Quand je suis triste, je repenses systématiquement à cet écrit de Richard Siken, qui a écrit beaucoup de choses bien, au demeurant. Enfin ce n'est pas lui qui l'a écrit, mais c'est lui qui le relate, en tout cas.
"The daughter is sad. I’m so sad says the daughter. Why are you sad? asks the mother. The daughter doesn’t know. The days go by. The daughter isn’t getting better and the mother worries, frets, paces. The mother isn’t a doctor, she’s a poet, so she brings home a book. I’m too sad to read says the daughter but it’s not for reading, it’s for figuring: it’s a thesaurus. You can be as sad as you need to be says the mother but you must know what kind of sad you are. Are you sad-lonely, sad-desperate, sad-lacking-in-faith? The daughter sits at her desk and looks at the words she has written on the sheet of paper. It’s not that the words are any less true than she imagined, it’s not that they’re smaller than she thought, but they’re limited, they have boundaries, they’re finite, and she’s bigger than they are, surprisingly bigger and more vast than these words on the page, written in her own hand. Go figure. She starts to feel better."

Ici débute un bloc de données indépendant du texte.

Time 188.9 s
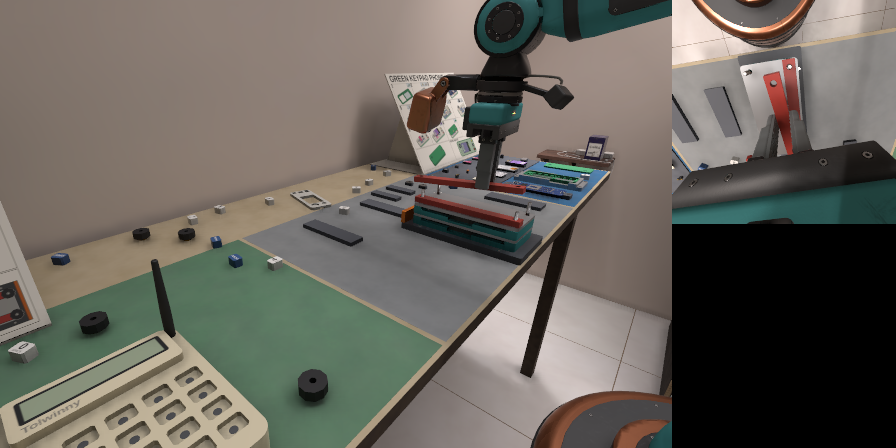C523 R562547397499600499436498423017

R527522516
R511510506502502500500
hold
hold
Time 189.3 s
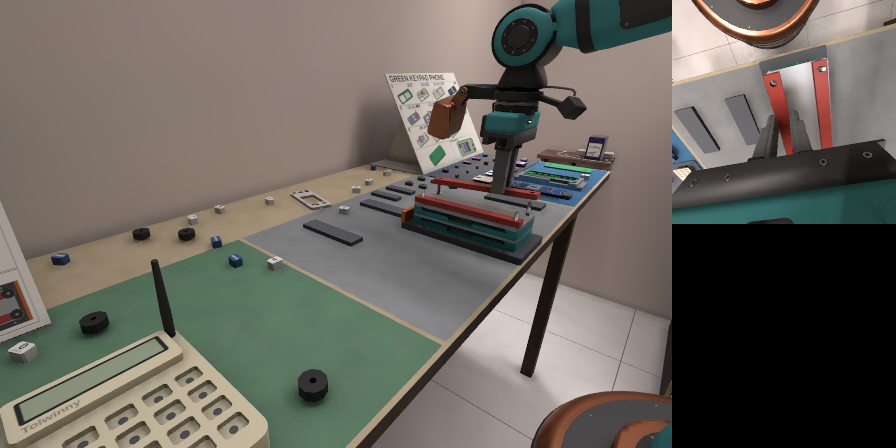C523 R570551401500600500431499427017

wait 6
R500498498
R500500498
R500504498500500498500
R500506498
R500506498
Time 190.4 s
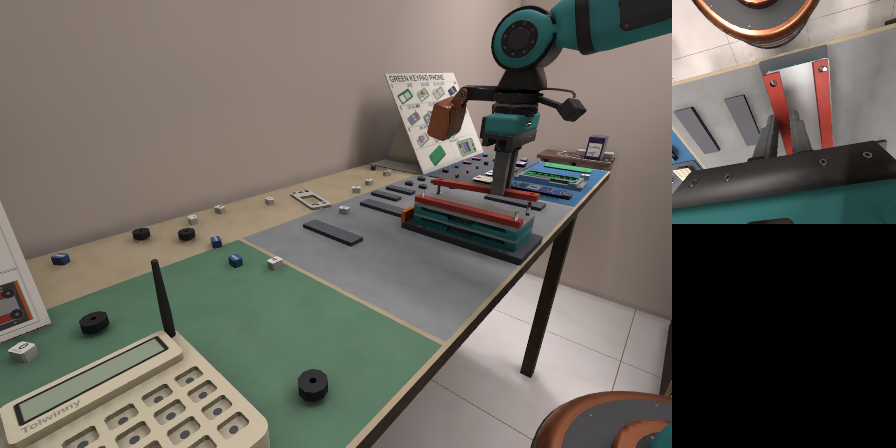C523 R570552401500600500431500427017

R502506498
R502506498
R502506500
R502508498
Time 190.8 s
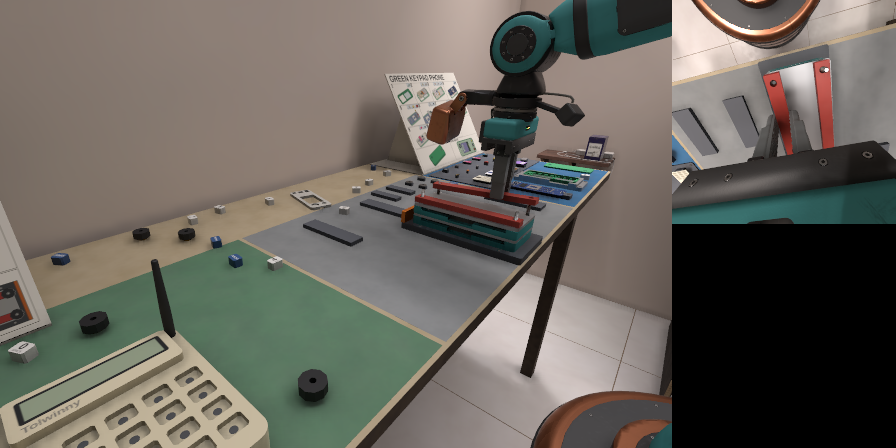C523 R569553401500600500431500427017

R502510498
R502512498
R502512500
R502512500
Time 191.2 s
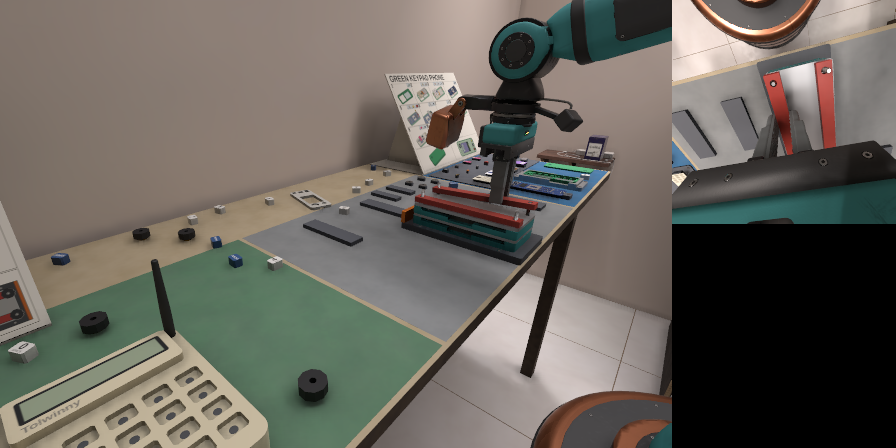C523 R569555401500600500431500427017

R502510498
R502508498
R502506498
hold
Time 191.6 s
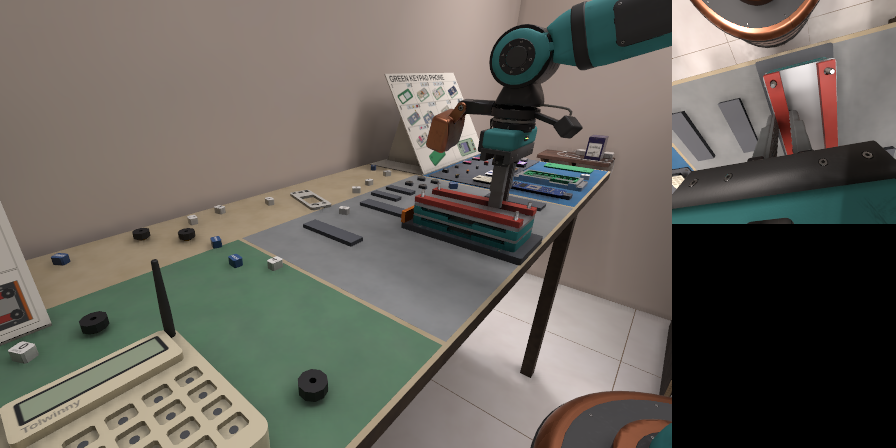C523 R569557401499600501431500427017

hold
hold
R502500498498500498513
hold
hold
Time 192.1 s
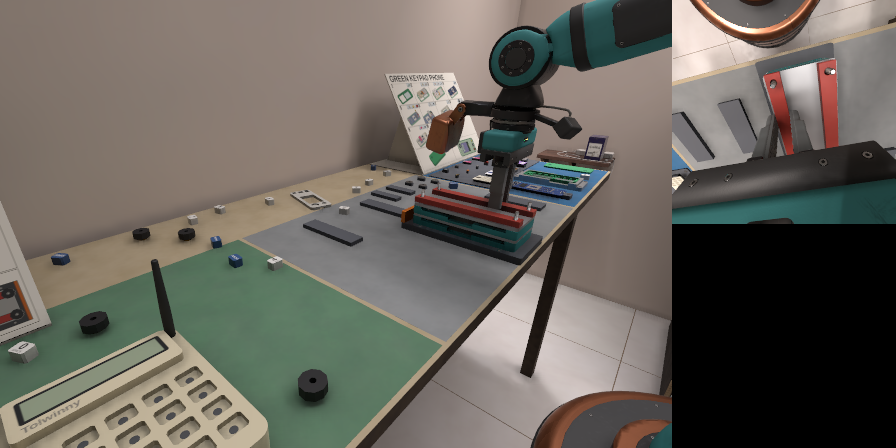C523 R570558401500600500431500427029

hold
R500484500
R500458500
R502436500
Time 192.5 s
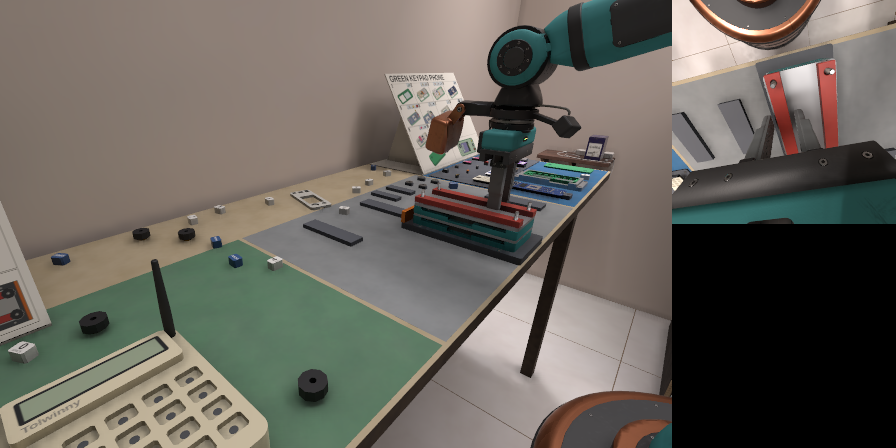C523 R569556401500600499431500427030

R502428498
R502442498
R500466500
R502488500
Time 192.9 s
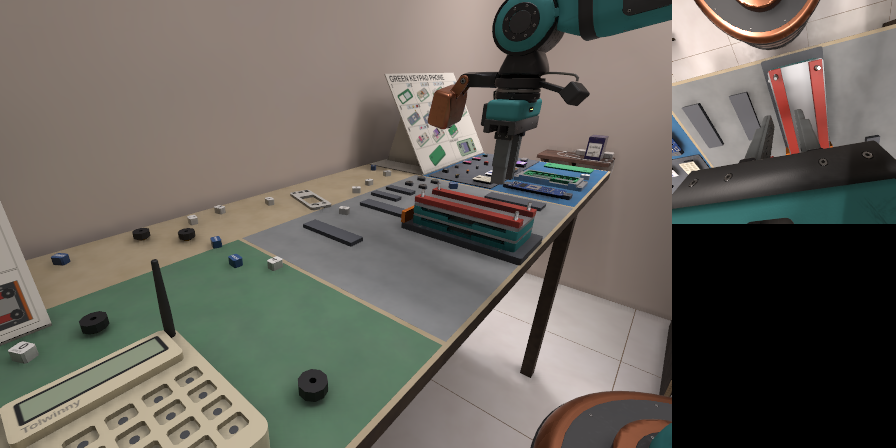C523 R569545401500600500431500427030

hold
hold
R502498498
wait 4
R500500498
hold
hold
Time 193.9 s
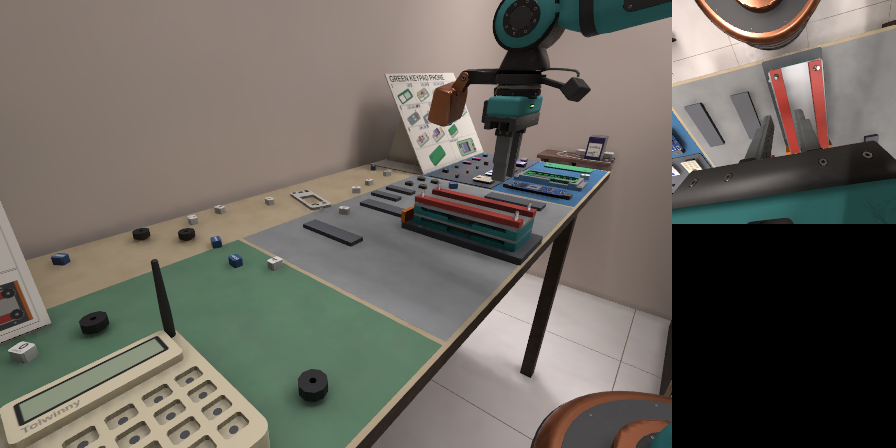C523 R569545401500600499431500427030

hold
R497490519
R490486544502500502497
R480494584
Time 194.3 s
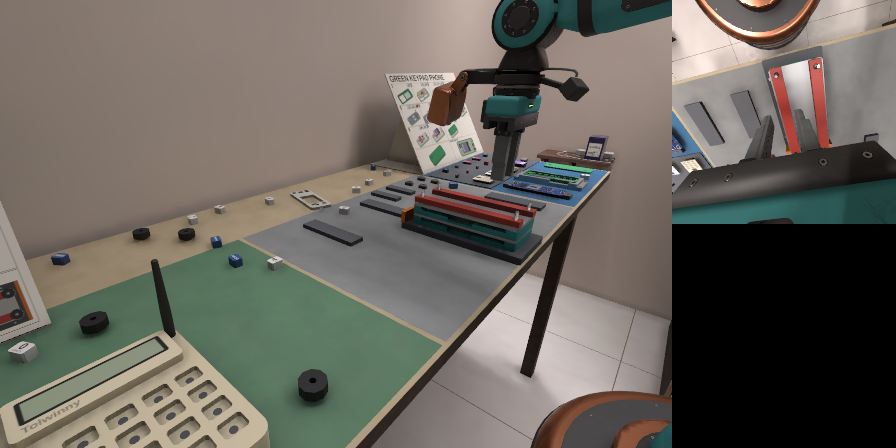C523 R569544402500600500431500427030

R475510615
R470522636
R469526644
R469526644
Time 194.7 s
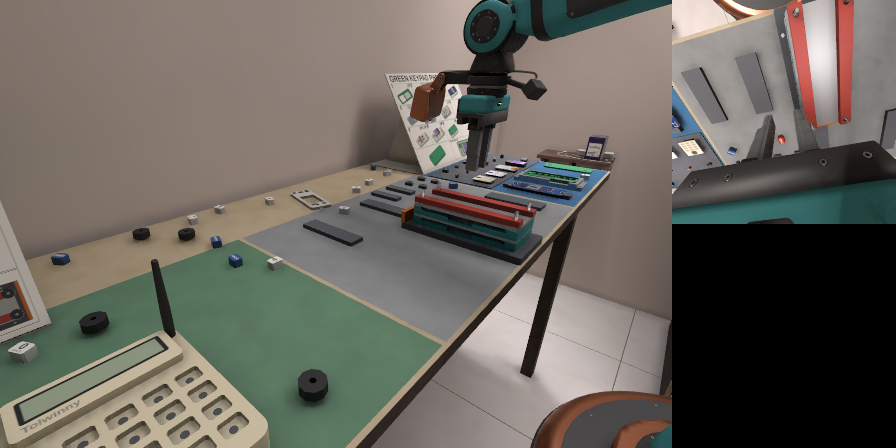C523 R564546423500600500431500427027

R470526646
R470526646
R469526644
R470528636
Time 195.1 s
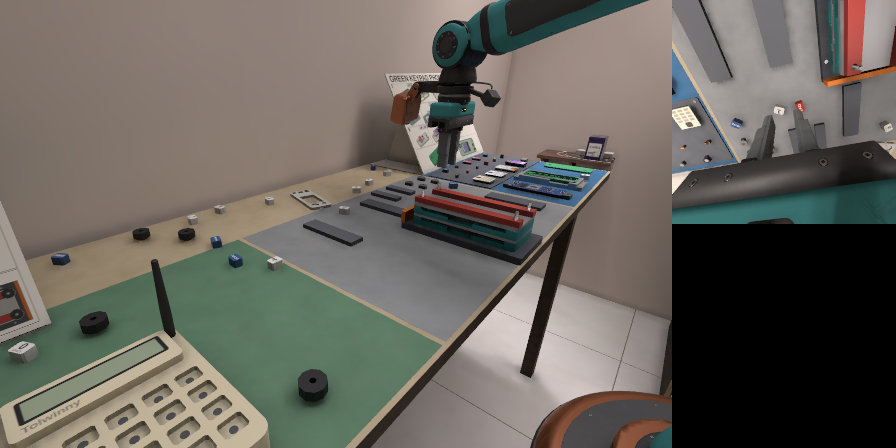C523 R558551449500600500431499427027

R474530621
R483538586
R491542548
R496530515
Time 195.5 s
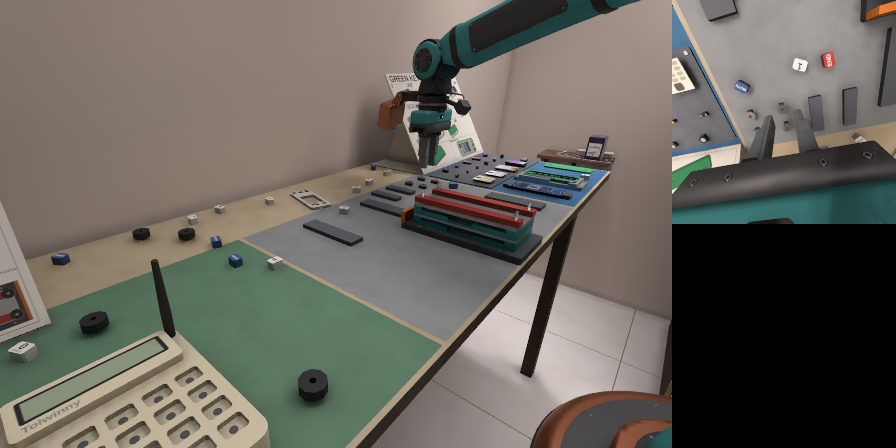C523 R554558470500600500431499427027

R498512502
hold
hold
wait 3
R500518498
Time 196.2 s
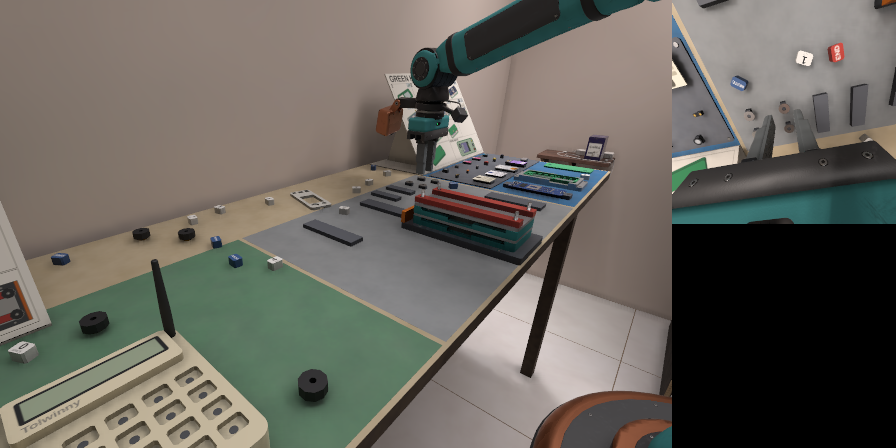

Et pour les non anglophones, je me fends d'une petite traduction, qui sera forcément un peu interprêtée personnellement... :
La fille est triste. Je suis si triste, soupire la fille. Pourquoi tu es triste, demande la mère. La fille ne sais pas trop. Les jours passent. La fille ne va pas mieux et la mère s'inquiète, s'agite, tourne en rond. La mère n'est pas docteur, elle est poète, alors elle ramène un livre à la maison. Je suis trop triste pour lire lui dit la fille, mais ce n'est pas pour lire. C'est pour déterminer : c'est un thésaurus. Tu peux être aussi triste que tu en as besoin, lui dit la mère, mais tu dois savoir quelle genre de tristesse tu as. Est-ce que tu es triste-esseulée, triste-déséspérée, triste-ayant-perdu-la-foi ? La fille est à son bureau et regarde tous les mots qu'elle a écrit sur sa feuille. Ce n'est pas que les mots sont d'une façon ou d'une autre moins vrais qu'elle imaginait, ce n'est pas qu'ils sont plus petits qu'elle pensait, mais ils sont limités, ils ont des frontières, ils sont restreints, et elle est plus grande qu'eux, étonnamment plus grande et plus vaste que ces mots écrits sur cette page, de sa propre main. Allez savoir. Elle commence à aller mieux.
J'ai toujours trouvé ces mots relaxants. Vrais. Cette fille a toujours réussi à faire son travail de recherche et de réconfort à ma place, quand je pensais à elle.